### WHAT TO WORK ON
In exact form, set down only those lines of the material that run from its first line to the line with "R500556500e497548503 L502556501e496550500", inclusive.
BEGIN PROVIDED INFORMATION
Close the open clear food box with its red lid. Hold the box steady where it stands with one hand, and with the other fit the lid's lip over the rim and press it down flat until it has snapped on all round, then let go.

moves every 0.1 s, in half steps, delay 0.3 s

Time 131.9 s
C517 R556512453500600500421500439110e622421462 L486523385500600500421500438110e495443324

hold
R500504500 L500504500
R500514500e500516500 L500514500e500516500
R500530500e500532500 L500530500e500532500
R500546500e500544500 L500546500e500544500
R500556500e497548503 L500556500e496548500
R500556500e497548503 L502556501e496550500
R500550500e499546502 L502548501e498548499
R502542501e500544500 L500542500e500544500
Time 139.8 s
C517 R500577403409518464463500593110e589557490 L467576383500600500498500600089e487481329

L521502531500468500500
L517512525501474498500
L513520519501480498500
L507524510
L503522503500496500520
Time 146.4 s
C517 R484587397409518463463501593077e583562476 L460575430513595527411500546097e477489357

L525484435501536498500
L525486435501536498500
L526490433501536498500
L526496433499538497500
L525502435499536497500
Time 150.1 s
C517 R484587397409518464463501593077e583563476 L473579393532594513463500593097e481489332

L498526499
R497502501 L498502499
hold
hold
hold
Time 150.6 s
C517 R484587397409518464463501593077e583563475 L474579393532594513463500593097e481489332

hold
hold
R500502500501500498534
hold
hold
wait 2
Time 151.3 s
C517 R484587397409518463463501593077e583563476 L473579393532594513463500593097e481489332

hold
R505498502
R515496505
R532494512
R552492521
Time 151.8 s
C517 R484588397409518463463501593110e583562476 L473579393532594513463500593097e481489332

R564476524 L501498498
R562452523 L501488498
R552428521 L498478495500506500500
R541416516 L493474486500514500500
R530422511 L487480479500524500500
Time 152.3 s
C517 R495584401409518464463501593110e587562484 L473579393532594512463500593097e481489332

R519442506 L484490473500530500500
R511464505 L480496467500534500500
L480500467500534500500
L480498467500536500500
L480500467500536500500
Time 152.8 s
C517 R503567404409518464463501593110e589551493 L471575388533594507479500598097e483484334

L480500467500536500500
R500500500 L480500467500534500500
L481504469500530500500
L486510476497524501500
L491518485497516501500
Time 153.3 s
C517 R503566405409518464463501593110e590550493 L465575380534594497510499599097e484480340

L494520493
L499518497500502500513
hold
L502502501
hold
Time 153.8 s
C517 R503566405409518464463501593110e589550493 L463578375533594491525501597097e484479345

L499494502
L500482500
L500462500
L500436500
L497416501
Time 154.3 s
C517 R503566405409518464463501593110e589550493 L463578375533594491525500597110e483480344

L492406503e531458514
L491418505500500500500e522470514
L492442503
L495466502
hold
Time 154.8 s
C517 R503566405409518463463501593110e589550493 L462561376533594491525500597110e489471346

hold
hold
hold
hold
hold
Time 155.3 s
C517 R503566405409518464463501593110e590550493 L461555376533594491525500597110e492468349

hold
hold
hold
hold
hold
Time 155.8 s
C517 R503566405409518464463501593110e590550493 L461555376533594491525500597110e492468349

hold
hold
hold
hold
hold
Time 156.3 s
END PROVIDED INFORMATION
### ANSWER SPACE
Close the open clear food box with its red lid. Hold the box steady where it stands with one hand, and with the other fit the lid's lip over the rim and press it down flat until it has snapped on all round, then let go.

moves every 0.1 s, in half steps, delay 0.3 s

Time 131.9 s
C517 R556512453500600500421500439110e622421462 L486523385500600500421500438110e495443324

hold
R500504500 L500504500
R500514500e500516500 L500514500e500516500
R500530500e500532500 L500530500e500532500
R500546500e500544500 L500546500e500544500
R500556500e497548503 L500556500e496548500
R500556500e497548503 L502556501e496550500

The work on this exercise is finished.